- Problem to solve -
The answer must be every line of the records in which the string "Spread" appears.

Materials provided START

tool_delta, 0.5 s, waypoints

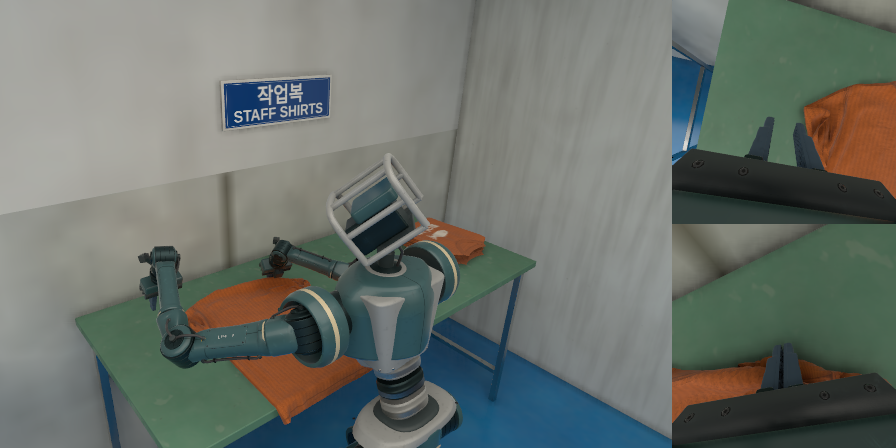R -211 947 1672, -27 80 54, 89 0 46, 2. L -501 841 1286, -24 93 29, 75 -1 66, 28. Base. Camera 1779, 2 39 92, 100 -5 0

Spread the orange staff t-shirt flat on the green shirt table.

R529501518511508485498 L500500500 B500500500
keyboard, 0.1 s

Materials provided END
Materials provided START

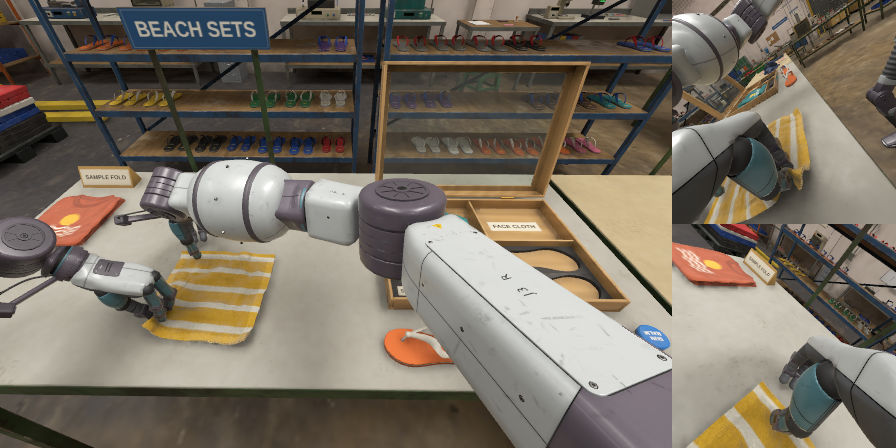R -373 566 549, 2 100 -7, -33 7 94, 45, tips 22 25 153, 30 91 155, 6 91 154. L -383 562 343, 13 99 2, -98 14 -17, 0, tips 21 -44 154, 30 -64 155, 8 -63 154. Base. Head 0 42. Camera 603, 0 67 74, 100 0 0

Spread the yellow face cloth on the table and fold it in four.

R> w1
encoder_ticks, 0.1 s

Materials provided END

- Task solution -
Spread the orange staff t-shirt flat on the green shirt table.
Spread the yellow face cloth on the table and fold it in four.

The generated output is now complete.